On Tuesday, Boyle, too — like the rest of the staff — donned beads and shamrock T-shirts.

She misses the huge St. Patrick Day shindig in her native burg back in Montana, she said, where thousands flock to the copper capital to eat, drink beer and watch the parade — an event that was canceled this year because of the virus scare.

“I worked a lot of them and partied in a lot of them,” Boyle said.

The lean, bespeckled Boyle has a reputation among patrons who step out of line as not putting up with guff.

“I saw her pick up a short guy by his skivvies and walk him out the door,” said Will Cushman, a Coeur d’Alene truck driver.

Boyle insists that was a while back.

“It’s just part of my job as a bartender,” Boyle said. “It doesn’t happen that often anymore.”

Cushman patronizes Paddy’s in part because he grew up with Carper, and because it is a quiet, family-oriented place where he can sip a beer.

“It’s my watering hole,” Cushman said.

He likes that Carper supports a plethora of local sports teams including Little League and softball, golf tournaments and an annual breast cancer fundraiser that usually fills the place.

“He’s so community-oriented, but he does it so quietly,” Cushman said.

Cushman and Boyle agree that the virus scare has thinned the clientele on the biggest Irish fest of the calendar year.

“Normally, it’s wall to wall in here,” Cushman said. “You can’t find a seat.”

But Tuesday’s more quiet 1 p.m. atmosphere was just right for LaPoncey and Bjerke, who both worked as paramedics before retiring.

The coronavirus didn’t scare them away from a table not far from the bar.

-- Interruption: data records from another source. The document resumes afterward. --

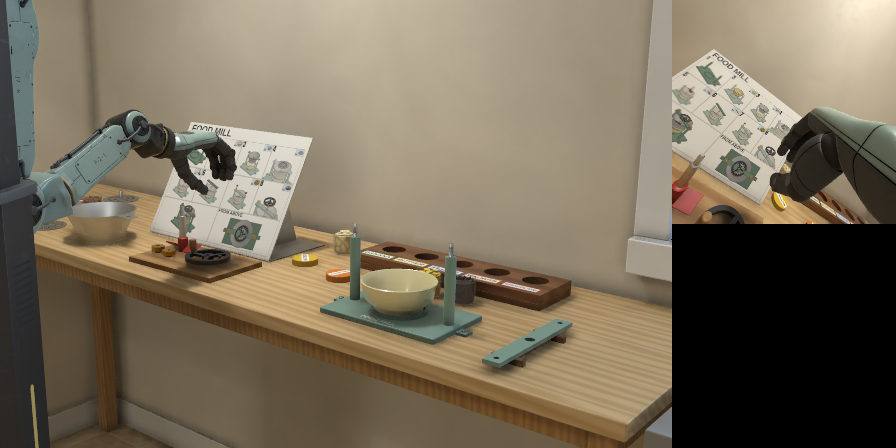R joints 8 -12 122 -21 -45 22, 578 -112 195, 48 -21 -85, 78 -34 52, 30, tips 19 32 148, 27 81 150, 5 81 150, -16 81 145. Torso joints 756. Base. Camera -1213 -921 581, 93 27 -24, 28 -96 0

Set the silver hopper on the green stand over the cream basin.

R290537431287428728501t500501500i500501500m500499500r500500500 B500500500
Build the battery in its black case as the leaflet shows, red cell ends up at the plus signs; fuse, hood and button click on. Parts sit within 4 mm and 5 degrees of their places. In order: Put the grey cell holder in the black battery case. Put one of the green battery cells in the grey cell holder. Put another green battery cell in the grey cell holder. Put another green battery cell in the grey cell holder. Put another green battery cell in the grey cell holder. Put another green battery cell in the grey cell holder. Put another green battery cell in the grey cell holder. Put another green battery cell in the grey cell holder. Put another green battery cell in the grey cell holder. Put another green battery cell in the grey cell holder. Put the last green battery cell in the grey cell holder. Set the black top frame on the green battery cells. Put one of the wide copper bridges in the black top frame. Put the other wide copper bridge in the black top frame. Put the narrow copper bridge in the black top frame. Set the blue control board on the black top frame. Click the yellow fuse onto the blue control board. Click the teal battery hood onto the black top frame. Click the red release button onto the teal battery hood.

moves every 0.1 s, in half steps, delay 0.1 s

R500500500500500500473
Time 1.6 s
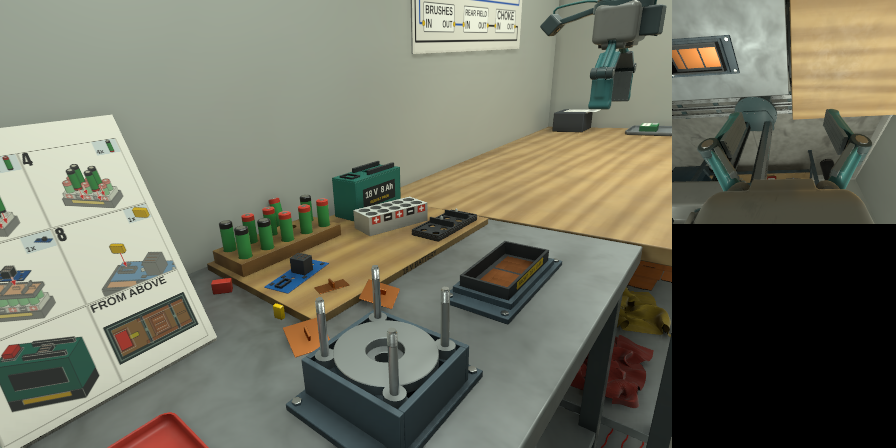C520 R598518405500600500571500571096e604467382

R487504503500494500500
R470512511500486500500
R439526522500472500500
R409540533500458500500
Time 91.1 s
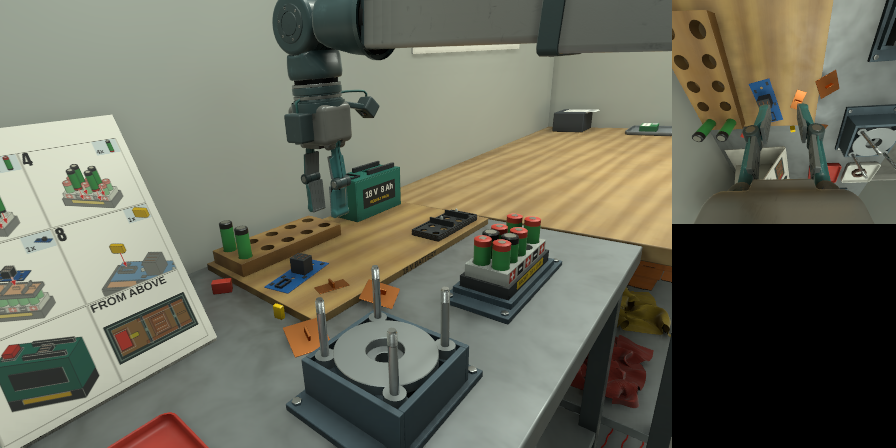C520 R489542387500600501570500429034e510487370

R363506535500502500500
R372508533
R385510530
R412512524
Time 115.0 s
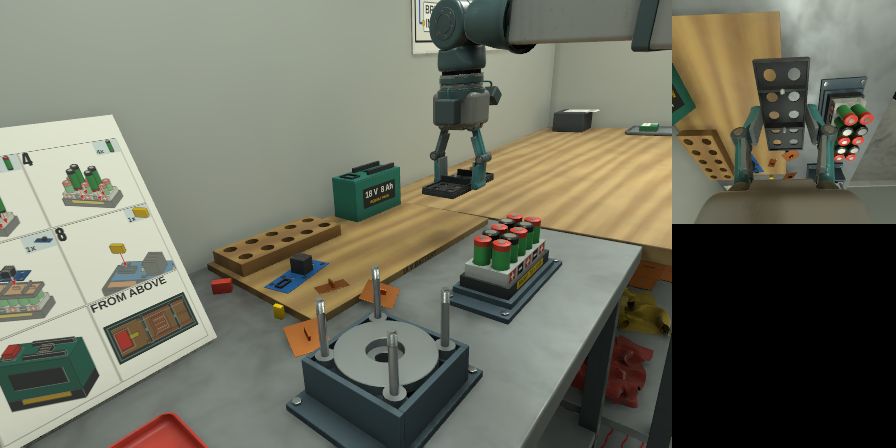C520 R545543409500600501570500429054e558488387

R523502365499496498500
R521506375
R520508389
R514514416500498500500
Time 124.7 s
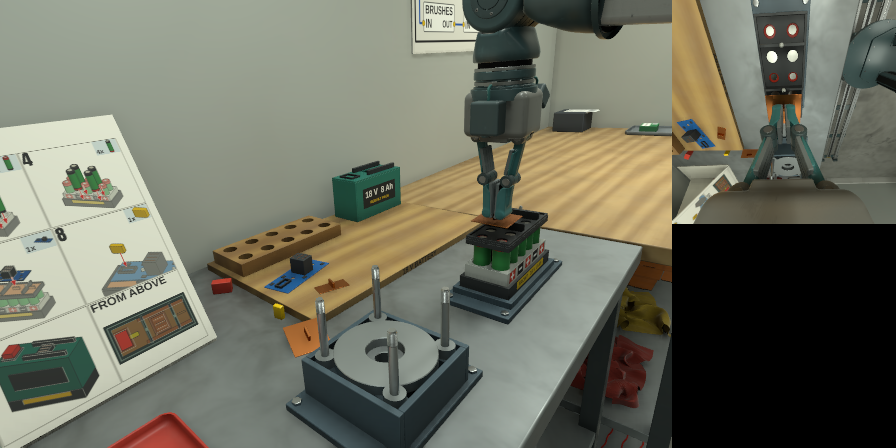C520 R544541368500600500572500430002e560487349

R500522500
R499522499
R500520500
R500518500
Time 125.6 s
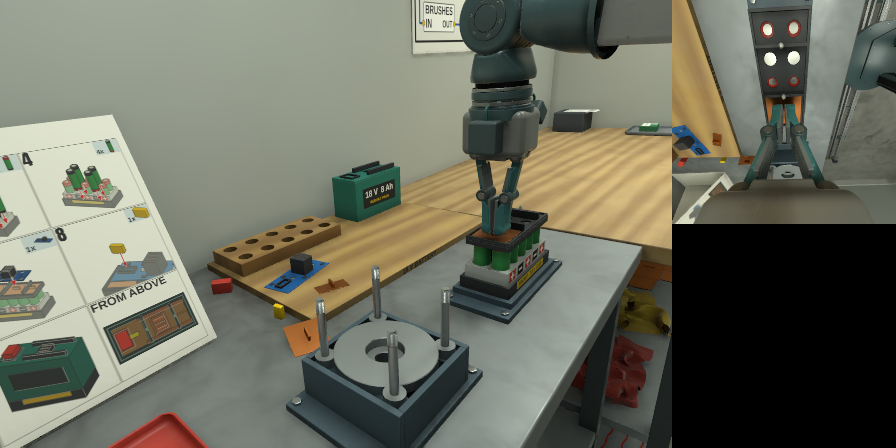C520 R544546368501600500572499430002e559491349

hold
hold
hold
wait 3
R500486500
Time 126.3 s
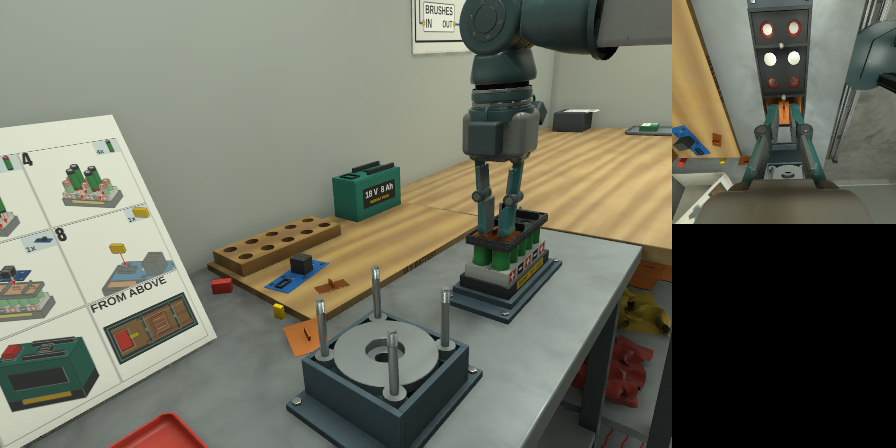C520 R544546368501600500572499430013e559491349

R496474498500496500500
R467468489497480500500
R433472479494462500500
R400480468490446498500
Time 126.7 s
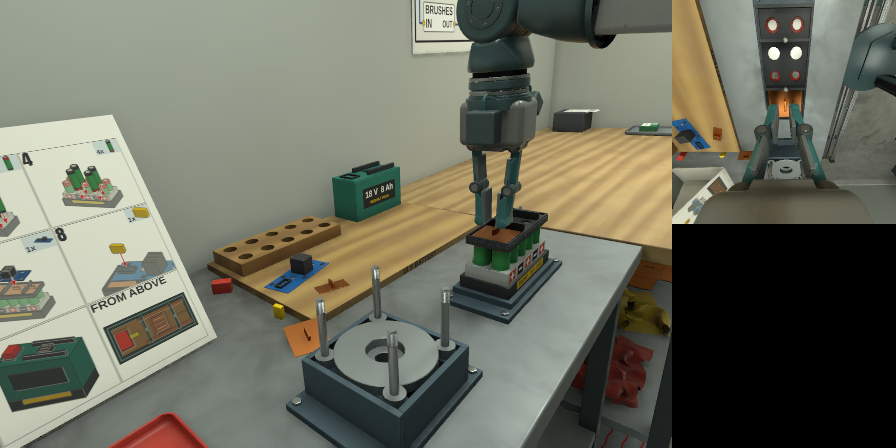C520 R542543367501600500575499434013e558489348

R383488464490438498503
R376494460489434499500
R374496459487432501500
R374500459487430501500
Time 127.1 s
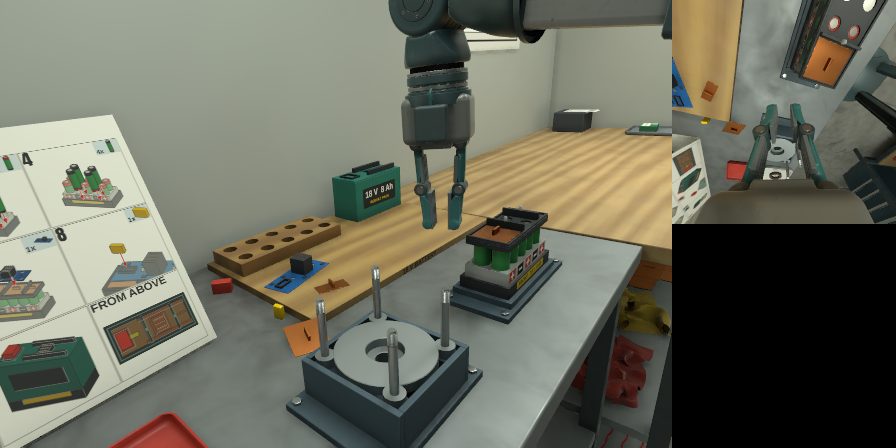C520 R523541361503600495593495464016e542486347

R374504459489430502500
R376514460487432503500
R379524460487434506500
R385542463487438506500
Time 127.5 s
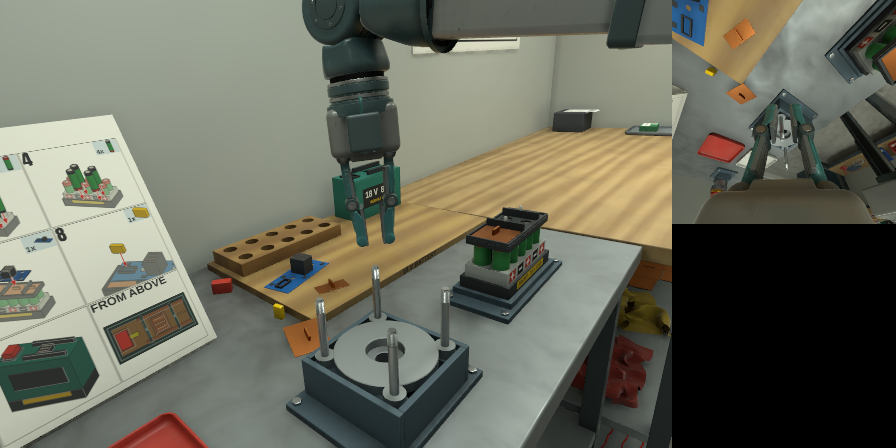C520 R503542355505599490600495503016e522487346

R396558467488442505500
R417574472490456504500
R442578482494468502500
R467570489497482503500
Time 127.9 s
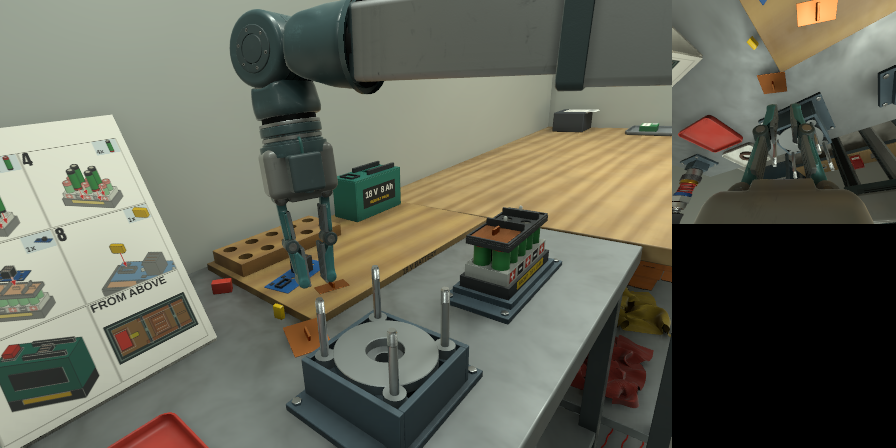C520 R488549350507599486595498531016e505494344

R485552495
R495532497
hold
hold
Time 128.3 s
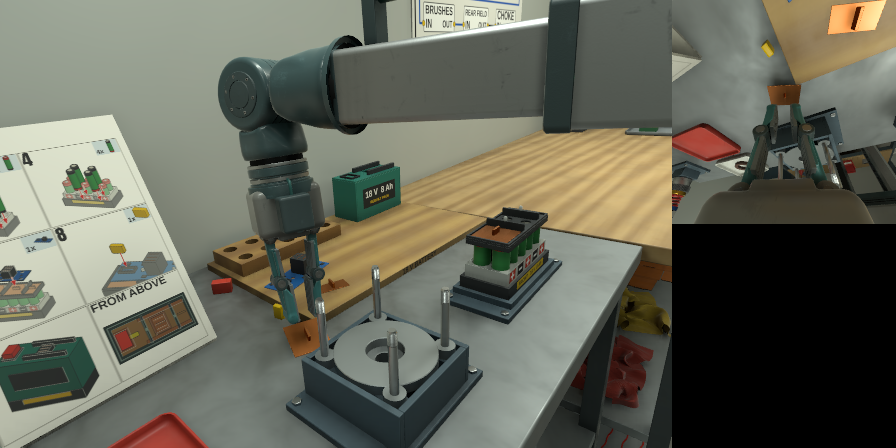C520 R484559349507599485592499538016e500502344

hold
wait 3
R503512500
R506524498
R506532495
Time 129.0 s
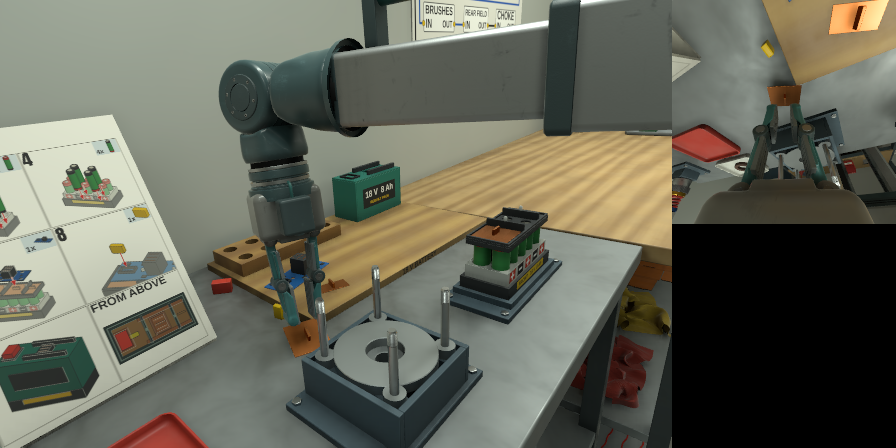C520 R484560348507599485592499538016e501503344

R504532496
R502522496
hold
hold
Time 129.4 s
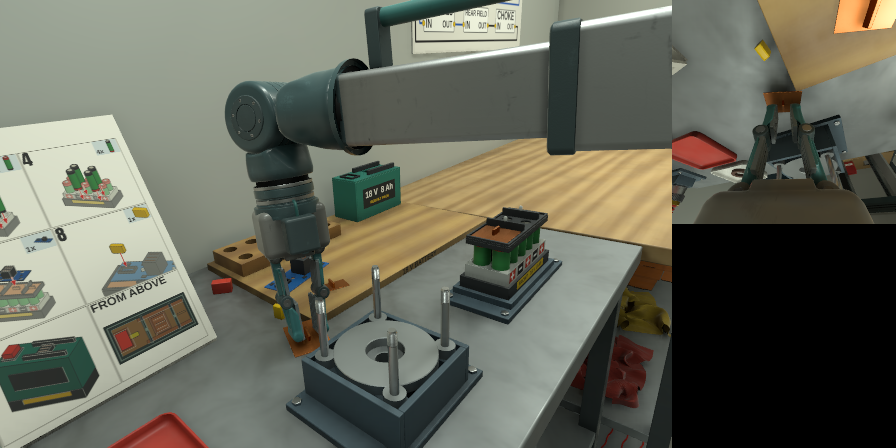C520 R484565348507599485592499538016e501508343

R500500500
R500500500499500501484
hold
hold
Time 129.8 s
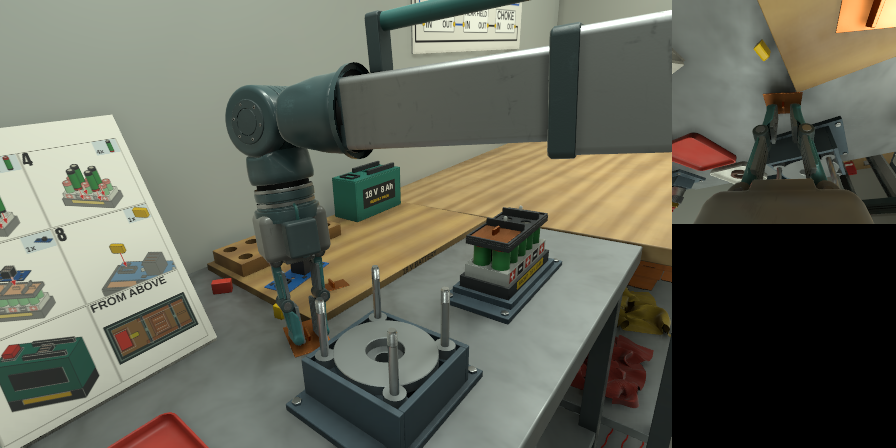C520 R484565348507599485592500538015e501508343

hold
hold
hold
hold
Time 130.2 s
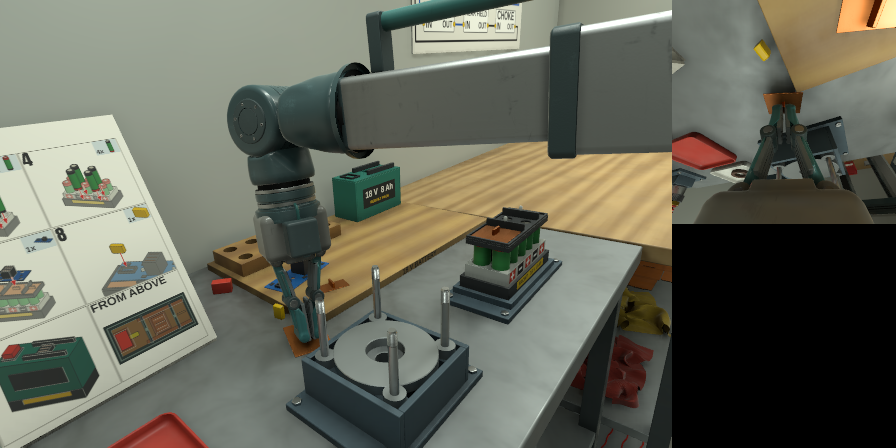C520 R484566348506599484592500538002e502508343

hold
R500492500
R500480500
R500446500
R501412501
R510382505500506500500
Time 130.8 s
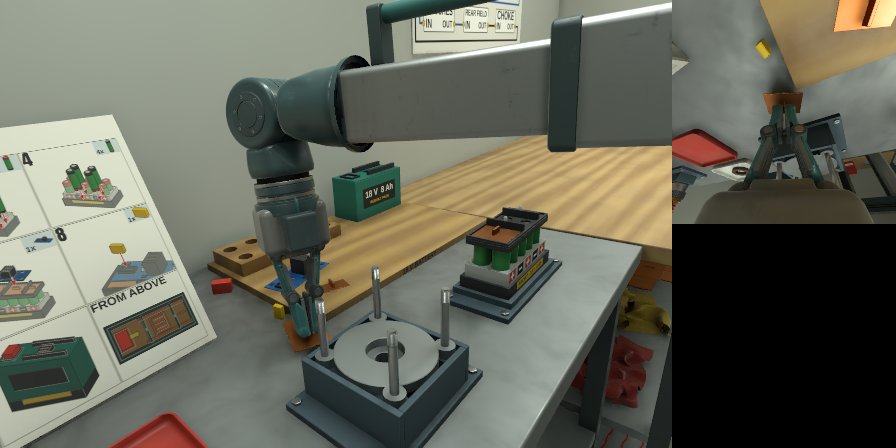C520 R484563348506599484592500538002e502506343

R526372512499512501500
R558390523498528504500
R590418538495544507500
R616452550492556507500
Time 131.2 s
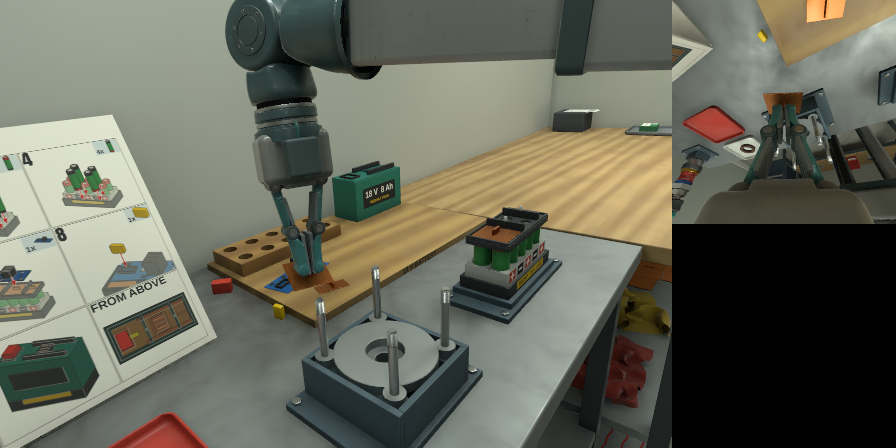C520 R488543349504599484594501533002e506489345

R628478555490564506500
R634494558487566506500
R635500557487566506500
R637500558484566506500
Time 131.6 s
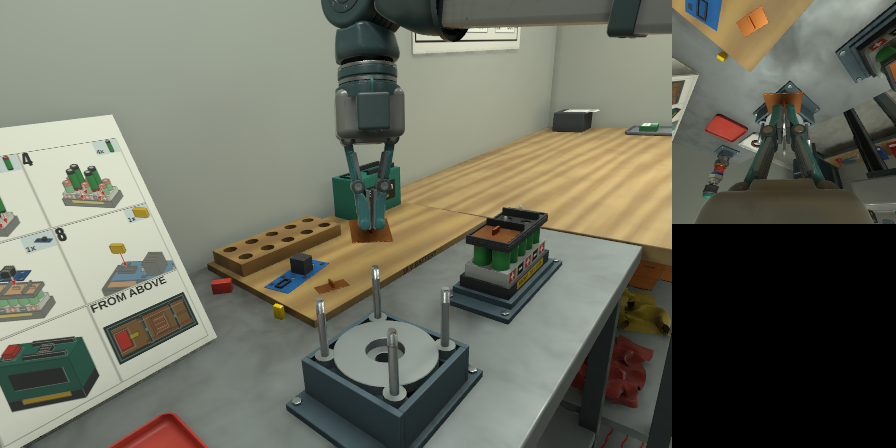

“There’s no need to lose common sense,” Bjerke said.

Both men admired their black and tans, the colored liquids in their glasses separating like water and oil.

“I order this anywhere else and it’s just a brown glob,” LaPoncey said.

Sitting at a table, taking a break from the grill, Carper greets customers by name.

“I know about 75 percent of the people who come in here,” he says. “It’s kind of the Cheers atmosphere … I have their beer poured before their butt hits the chair.”

He was confident customers would dust off the 150 pounds of slow-cooked corned beef.

“At the rate it’s been going, I think we’ll go through it,” he said.

photo

Kristin Stafford leads the Hot Punch Highlanders and the Lake City Highland Dancers parade through Paddy’s Sports Bar during St. Patrick’s Day Tuesday.